Organic matter content was essential for gas adsorption on coal (Mastalerz et al. 2004). Earlier research discovered huminite has considerable influence on CO2 adsorbs on coal (Crosdale et al. 1998) due to the organic matter has associated micropore connections (Mangi et al. 2022). A similar result was also shown on coal in this experimental result. The experiment on CO2 adsorption on coal samples shows a significant correlation between the role of huminite and CO2 adsorption on coal (Fig. 7). The highest huminite content was found in the WB coal sample with the highest coal adsorption capacity (Fig. 13). Huminite can adsorb CO2 effectivity due to its more micropore presence than other maceral content (Bakshi et al. 2020). WB coal sample contains the lowest liptinite compared with EB and NMTB but does not give significant results due to liptinite only weak positive correlation with pore network (Teng et al. 2017). In contrast to huminite and liptinite, inertinite inhibits adsorption processes (Mangi et al. 2020). The experimental result shows that NTMB contains the highest inertinite related with the lowest CO2 adsorption capacity. Minerals also can reduce gas adsorption capacity due to infilling and blockage of pores, cleats, fracture systems, and lower micropore surface area with inherent and extraneous minerals (Kumar et al. 2019; Mangi et al. 2020). By organic petrography analysis, the coal sample contains a mineral that possibly blocks coal pores and fractures (Fig. 14).

Fig. 13
figure 13

Huminite on coal sample on image under white light

Fig. 14
figure 14

Mineral on coal sample under white light

Summary and conclusions

The following can be concluded as different coal preparation methods to measure CO2 adsorption of seam B in different areas in the South Sumatera Basin, Indonesia, resulting in CO2 adsorption capacity.
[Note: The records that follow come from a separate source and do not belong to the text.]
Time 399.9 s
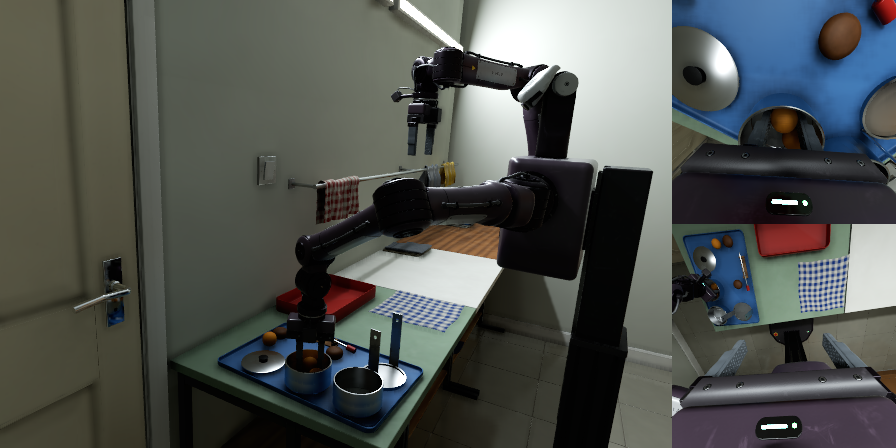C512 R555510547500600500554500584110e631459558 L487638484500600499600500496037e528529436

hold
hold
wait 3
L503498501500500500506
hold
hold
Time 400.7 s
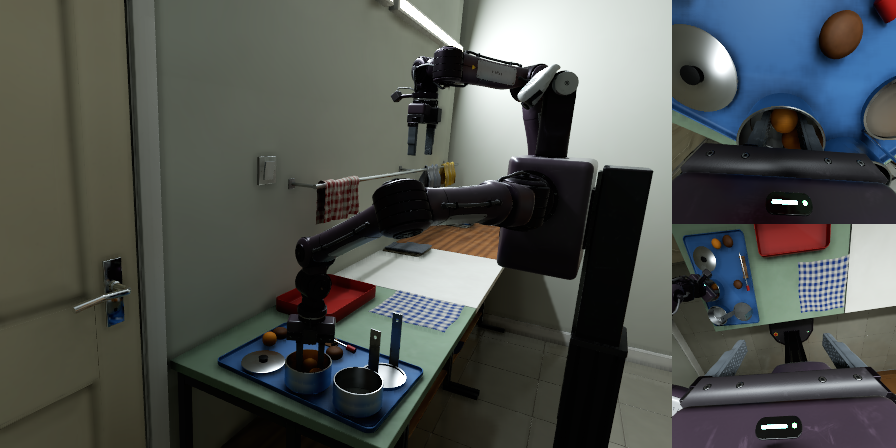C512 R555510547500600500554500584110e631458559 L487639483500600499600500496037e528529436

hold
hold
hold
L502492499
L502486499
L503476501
  • Coal samples exhibited monolayer and multilayer adsorption of CO2 at various conditions.

  • CO2 adsorption capacity in all condition shows similar results but have slight differences.CO2 adsorption capacity in raw conditions was hard to find the significant difference between powder and block coal samples due to uncertainty on change pore network. The drying process allowed more accessible sites and increased CO2 adsorption capacity. The drying process increases the effect on coal characteristics, even though the drying process might not depict a realistic situation.

  • Coal sample from WB area more promising for CO2 storage and ECBM due to lower moisture and higher huminite than EB and NMTB areas.

This study is an experimental laboratory approach to comparing adsorption capacity where the preparation such as drying and crushing processes clearly cannot represent the in situ condition. Moreover, it is implausible to be able to dry up low-rank coal to its full potential in natural situations.